I'll explicitly define $\newcommand\calmoleK{\operatorname{cal/mole-K}} C_{m} = 3.0 \calmoleK$.
This is a result of kinetic theory which you say we should either be able to remember or derive.
(This is only for a monatomic gas - which argon is.)
I think we're on the same page still.

I'll also define $M$=molecular weight of Ar.
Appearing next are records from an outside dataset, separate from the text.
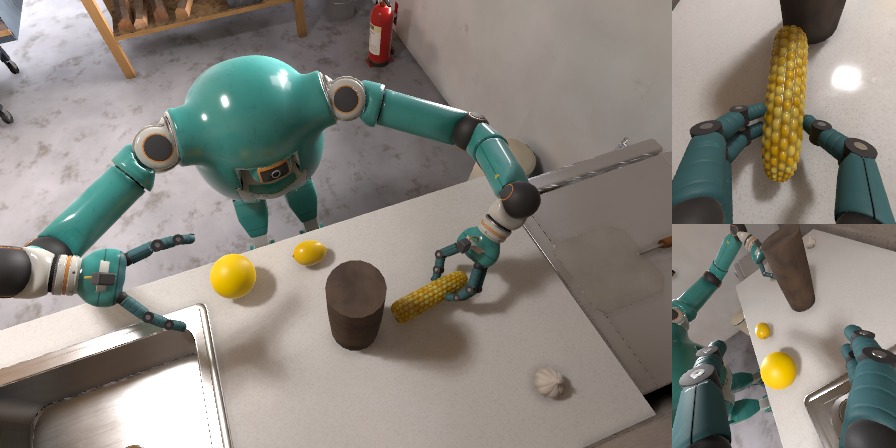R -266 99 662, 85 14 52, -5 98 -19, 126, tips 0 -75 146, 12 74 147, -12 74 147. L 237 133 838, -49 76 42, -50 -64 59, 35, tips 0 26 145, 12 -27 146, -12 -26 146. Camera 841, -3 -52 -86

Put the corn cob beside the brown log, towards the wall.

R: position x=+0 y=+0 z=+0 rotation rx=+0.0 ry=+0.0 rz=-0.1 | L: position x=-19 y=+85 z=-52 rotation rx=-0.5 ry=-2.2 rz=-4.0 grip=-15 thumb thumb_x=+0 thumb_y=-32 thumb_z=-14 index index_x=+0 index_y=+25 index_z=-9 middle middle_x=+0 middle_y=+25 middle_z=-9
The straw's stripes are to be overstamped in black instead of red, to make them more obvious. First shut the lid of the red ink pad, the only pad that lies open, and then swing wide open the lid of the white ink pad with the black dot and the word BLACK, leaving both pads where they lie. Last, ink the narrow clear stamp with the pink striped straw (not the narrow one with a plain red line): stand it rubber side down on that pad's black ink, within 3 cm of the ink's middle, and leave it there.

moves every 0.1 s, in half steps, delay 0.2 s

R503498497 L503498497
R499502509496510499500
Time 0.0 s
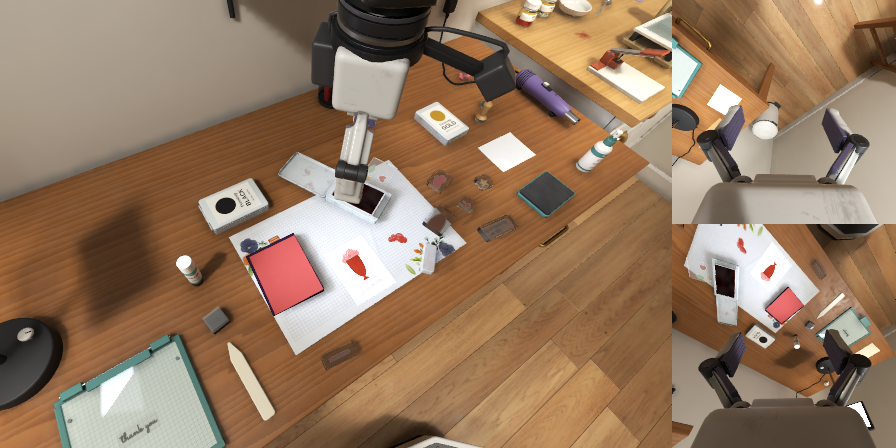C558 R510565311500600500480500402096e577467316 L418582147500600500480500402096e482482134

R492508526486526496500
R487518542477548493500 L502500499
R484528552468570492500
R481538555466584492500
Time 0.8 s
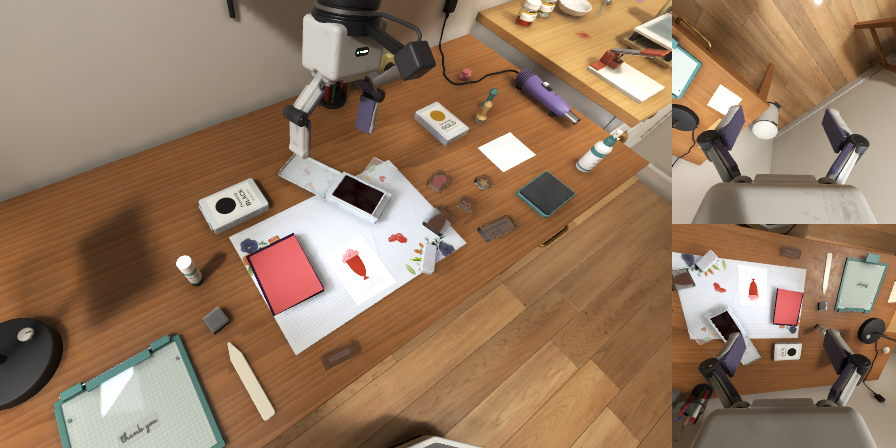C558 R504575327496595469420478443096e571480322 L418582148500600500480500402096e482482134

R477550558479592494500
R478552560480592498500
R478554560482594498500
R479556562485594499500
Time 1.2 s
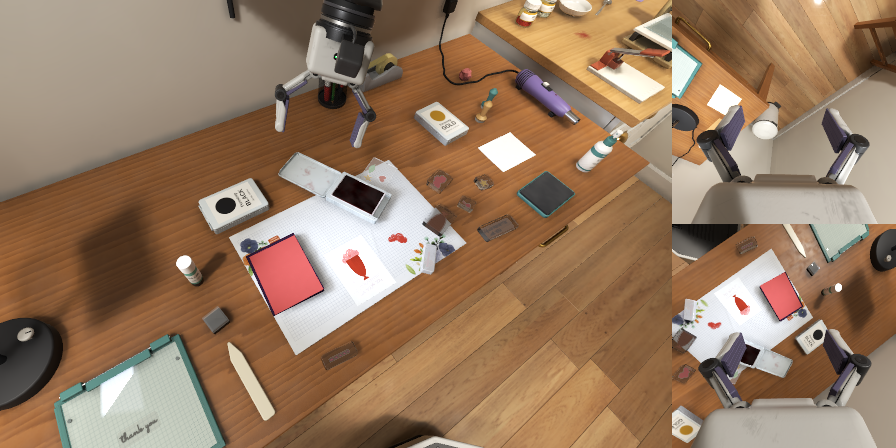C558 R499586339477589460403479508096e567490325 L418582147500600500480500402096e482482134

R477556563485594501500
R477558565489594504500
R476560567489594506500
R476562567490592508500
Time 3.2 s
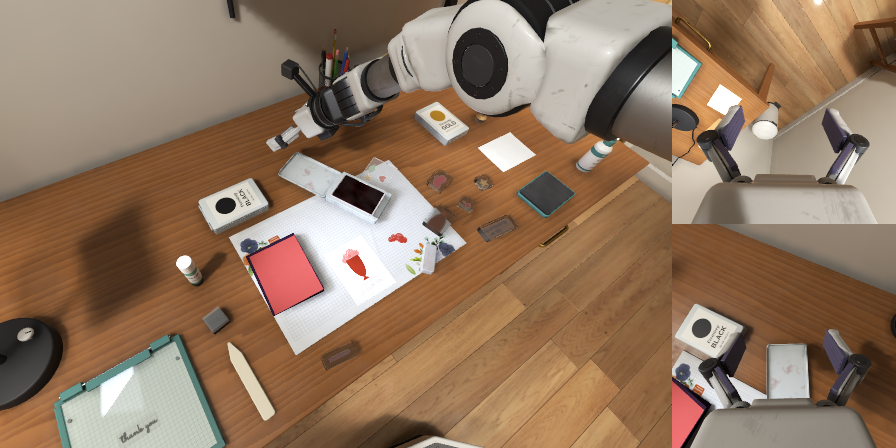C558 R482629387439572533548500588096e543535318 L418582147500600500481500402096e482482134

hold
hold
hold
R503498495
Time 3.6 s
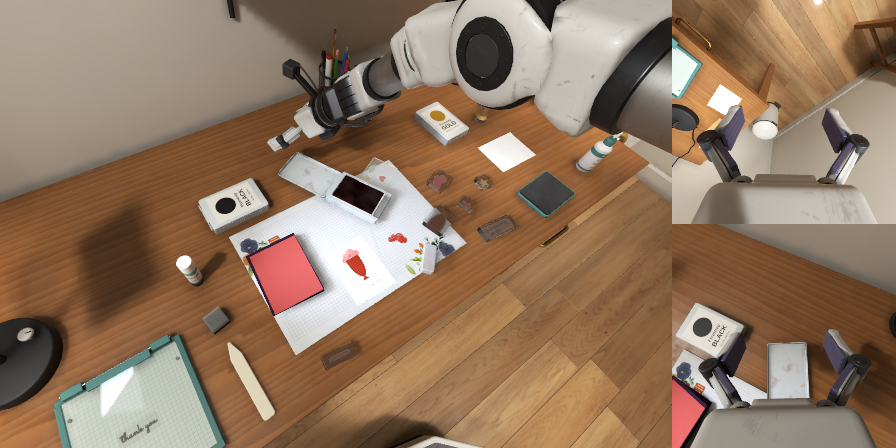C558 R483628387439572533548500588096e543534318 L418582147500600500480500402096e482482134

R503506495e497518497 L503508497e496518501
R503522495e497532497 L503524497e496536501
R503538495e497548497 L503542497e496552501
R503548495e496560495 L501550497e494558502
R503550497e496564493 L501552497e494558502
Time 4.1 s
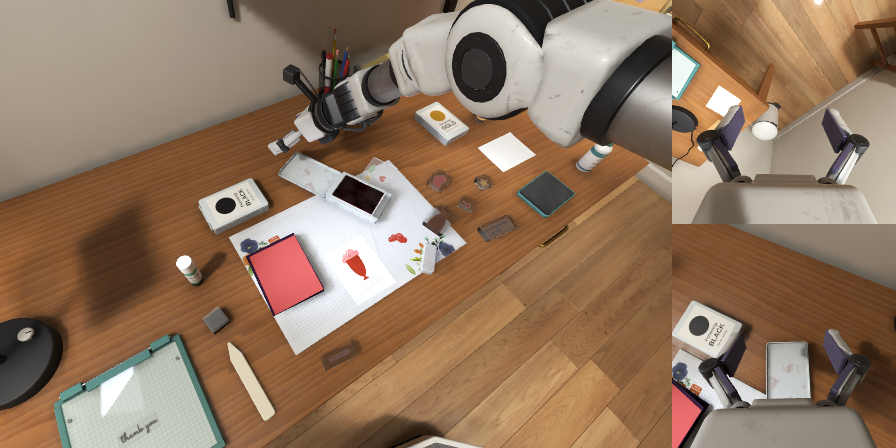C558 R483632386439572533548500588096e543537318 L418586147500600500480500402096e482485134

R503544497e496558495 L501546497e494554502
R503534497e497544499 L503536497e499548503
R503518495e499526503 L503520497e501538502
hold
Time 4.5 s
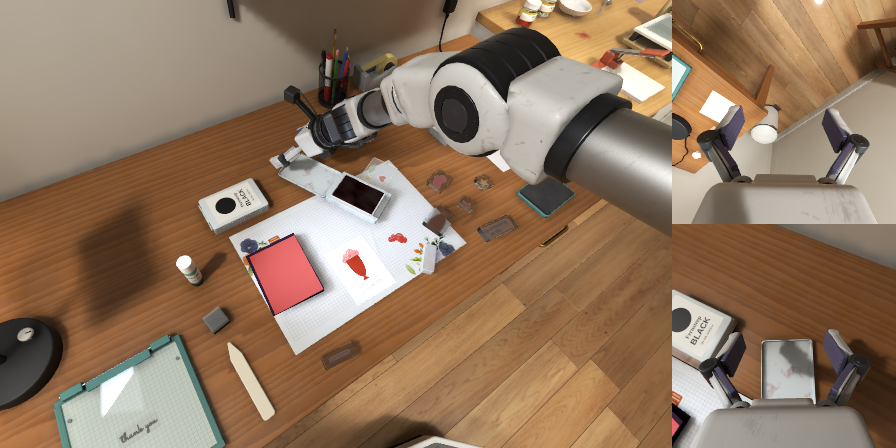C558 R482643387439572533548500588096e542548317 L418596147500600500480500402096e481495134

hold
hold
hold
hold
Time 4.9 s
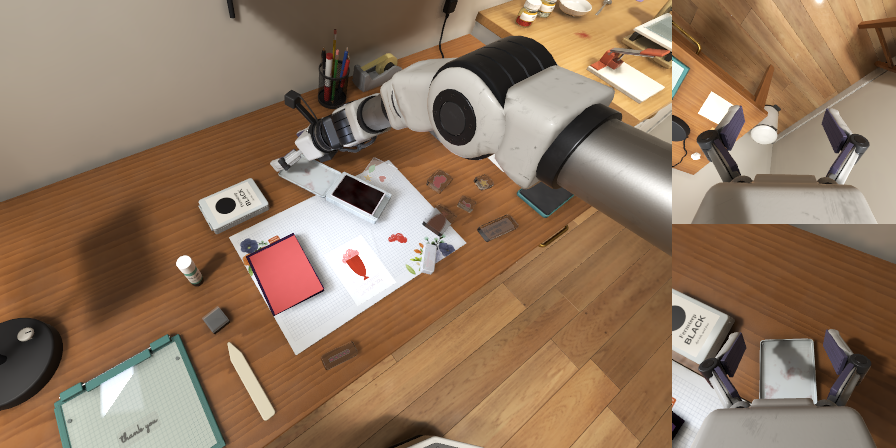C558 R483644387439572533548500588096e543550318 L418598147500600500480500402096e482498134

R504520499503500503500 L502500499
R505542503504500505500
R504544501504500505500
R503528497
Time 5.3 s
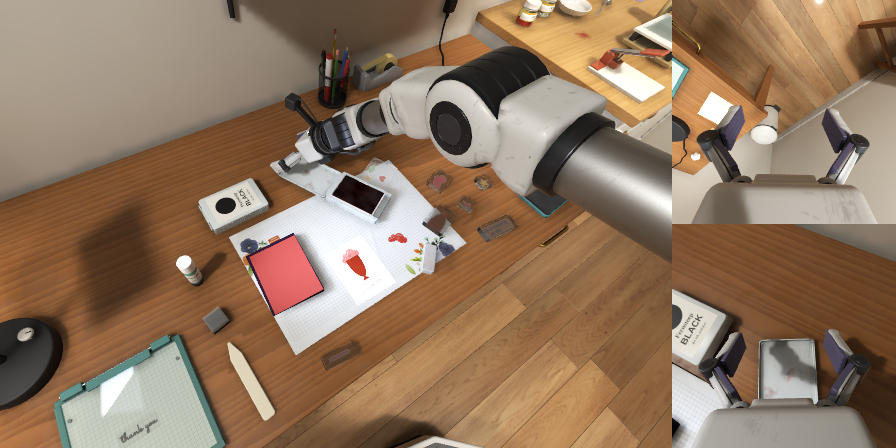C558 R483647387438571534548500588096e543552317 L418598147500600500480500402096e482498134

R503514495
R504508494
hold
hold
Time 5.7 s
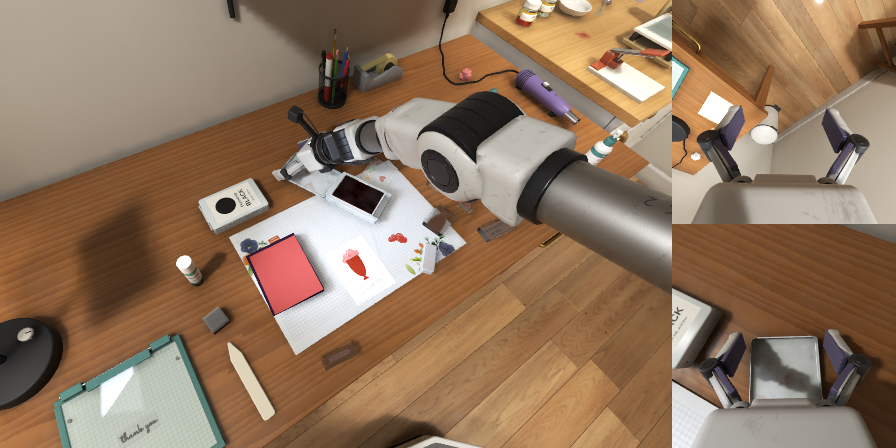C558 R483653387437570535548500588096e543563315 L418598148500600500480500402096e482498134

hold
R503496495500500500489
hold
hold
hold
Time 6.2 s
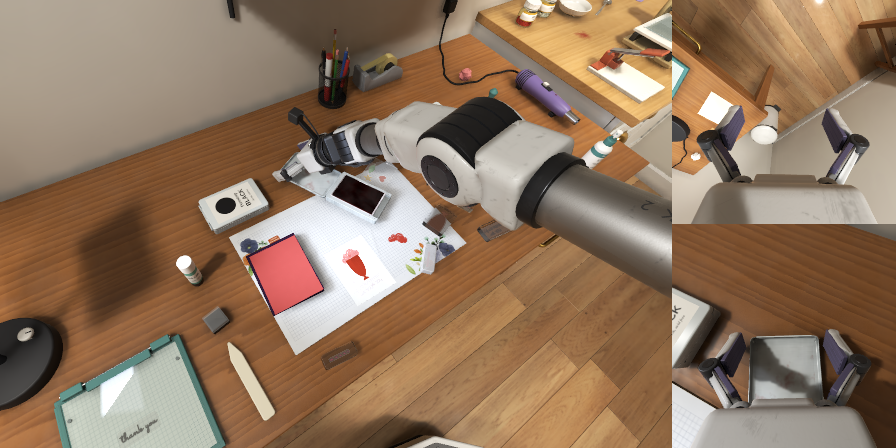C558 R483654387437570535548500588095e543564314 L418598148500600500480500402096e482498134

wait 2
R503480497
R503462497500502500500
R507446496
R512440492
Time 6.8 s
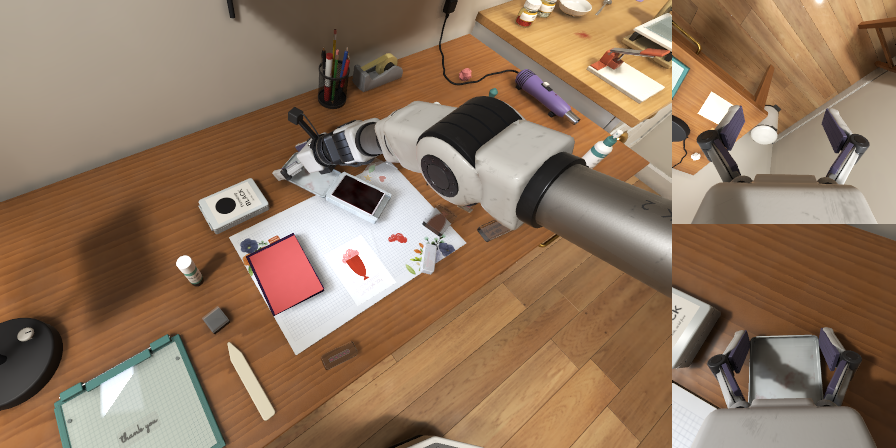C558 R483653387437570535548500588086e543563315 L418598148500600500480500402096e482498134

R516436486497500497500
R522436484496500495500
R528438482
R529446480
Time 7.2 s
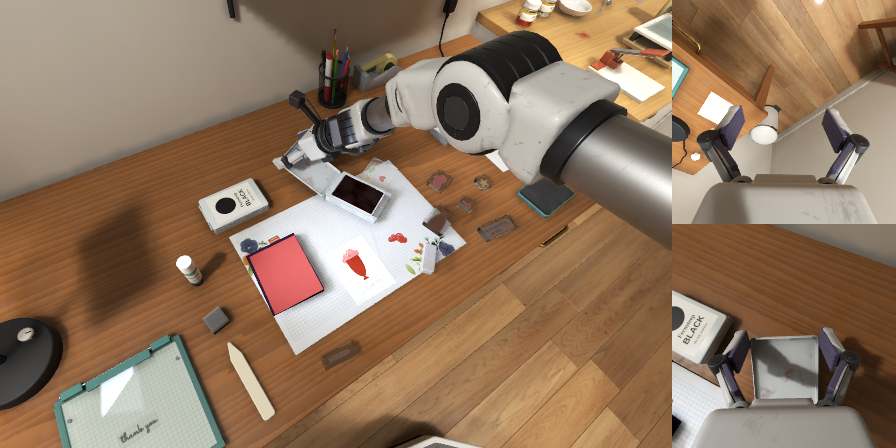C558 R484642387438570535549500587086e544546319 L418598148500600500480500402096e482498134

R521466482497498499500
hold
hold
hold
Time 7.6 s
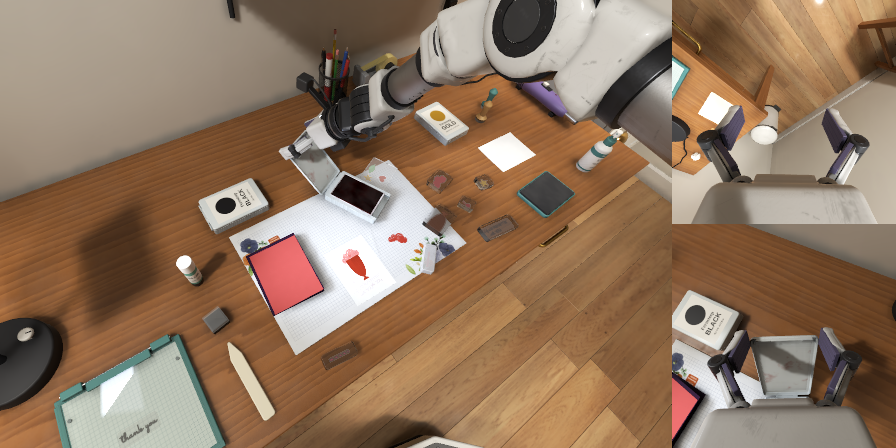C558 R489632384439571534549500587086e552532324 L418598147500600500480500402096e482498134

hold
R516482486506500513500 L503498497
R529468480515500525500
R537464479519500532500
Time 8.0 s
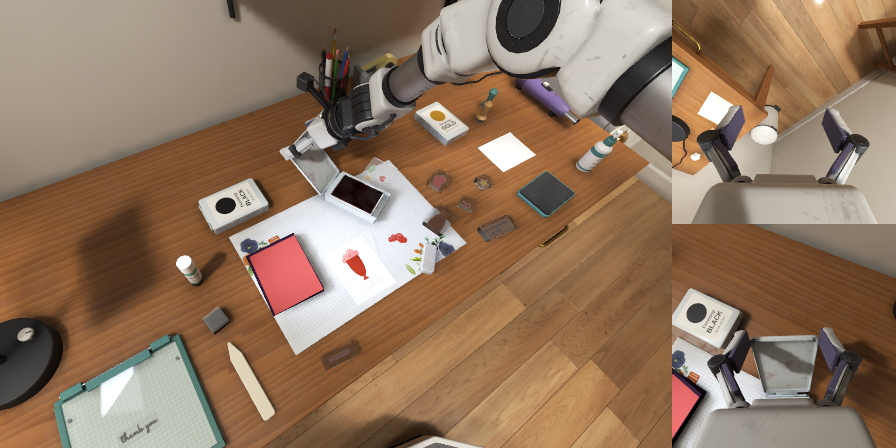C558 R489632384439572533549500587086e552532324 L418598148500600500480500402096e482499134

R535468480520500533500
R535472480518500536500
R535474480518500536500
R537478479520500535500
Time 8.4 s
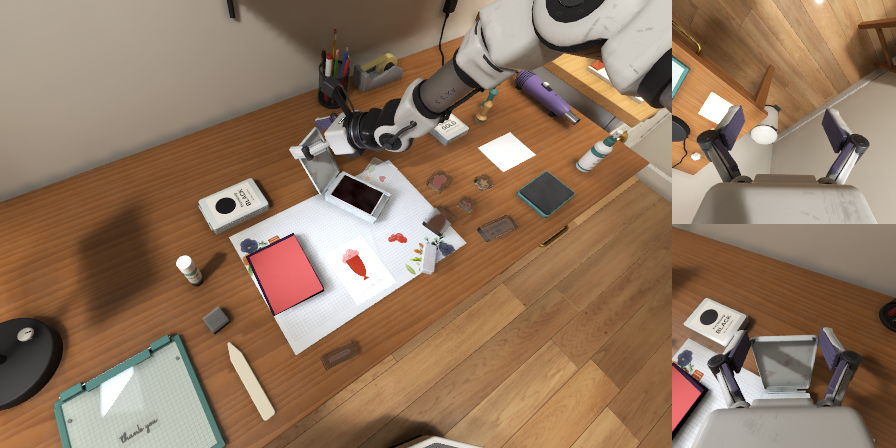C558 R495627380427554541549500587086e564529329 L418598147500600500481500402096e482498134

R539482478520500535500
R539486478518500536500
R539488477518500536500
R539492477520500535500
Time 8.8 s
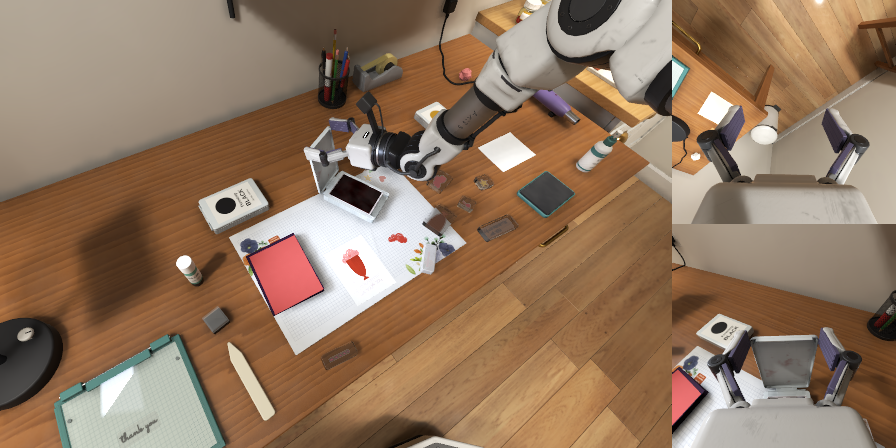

You finish (in my paraphrase) by introducing this premise, $$M = \frac {C_{m}} { C_{v}} $$...plugging in the values for $C_{v}$ and $C_{m}$,$$ \frac {3.0 \calmoleK} {0.075g \calgmK} = 40 \frac {gm} {mole} $$... gettting the atomic weight of argon.

So here is my question:

What about that final premise?
Where did you get it?
Because it was not obvious to me, I proved it.
So now I know there is justification for getting the answer the way you describe.
I'm just wondering how you knew it was right to do that division.

 

[Orodruin]

If the heat capacity per mole is $C_m$, then the heat capacity per mass is $C_m/M$ because the mass per mole is $M$ by definition. The rest is basic algebra.

 

[Charles Link]

The way I like to look at it is the heat capacity is a type of vector, with a numerical result and units associated with it. Regardless of the units, the heat capacity "vector" is always the same, i.e. we can set the .075 with its units equal to the 3.0 and its units. The atomic mass was originally unknown, but appears when we set the two vectors equal, and cancel the other units leaving one mole=40 grams.

Incidentally, this trick comes in handy for doing conversion factors of all kinds:
e.g. $R=.08206$ liter-atm/(mole k)=$1.987$ cal/(mole K), with $1.0$ cal=$4.184$ joules.
( $1.0$ liter=$1.0$ E-3 m^3).
With a little algebra, you can determine that $1.0$ atm=$1.01$ E+5 Newton/m^2.

For an alternative approach, the heat $\Delta Q =C_{Vm} x_{moles} \Delta T=C_{Vg} x_{grams} \Delta T$. We can set $\Delta T= 1$, or simply cancel the $\Delta T$'s. When $x_{moles}=1$, we can solve for the corresponding $x_{grams}$.